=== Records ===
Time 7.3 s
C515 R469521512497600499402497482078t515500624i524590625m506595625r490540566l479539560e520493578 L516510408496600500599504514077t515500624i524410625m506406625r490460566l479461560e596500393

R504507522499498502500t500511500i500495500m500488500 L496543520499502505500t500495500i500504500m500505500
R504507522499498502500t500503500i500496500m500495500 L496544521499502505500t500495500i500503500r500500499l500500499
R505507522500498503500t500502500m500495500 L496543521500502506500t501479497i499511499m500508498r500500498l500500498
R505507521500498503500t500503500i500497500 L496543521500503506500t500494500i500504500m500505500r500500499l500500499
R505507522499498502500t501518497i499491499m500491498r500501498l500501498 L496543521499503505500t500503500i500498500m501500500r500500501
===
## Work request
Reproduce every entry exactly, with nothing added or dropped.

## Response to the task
Time 7.3 s
C515 R469521512497600499402497482078t515500624i524590625m506595625r490540566l479539560e520493578 L516510408496600500599504514077t515500624i524410625m506406625r490460566l479461560e596500393

R504507522499498502500t500511500i500495500m500488500 L496543520499502505500t500495500i500504500m500505500
R504507522499498502500t500503500i500496500m500495500 L496544521499502505500t500495500i500503500r500500499l500500499
R505507522500498503500t500502500m500495500 L496543521500502506500t501479497i499511499m500508498r500500498l500500498
R505507521500498503500t500503500i500497500 L496543521500503506500t500494500i500504500m500505500r500500499l500500499
R505507522499498502500t501518497i499491499m500491498r500501498l500501498 L496543521499503505500t500503500i500498500m501500500r500500501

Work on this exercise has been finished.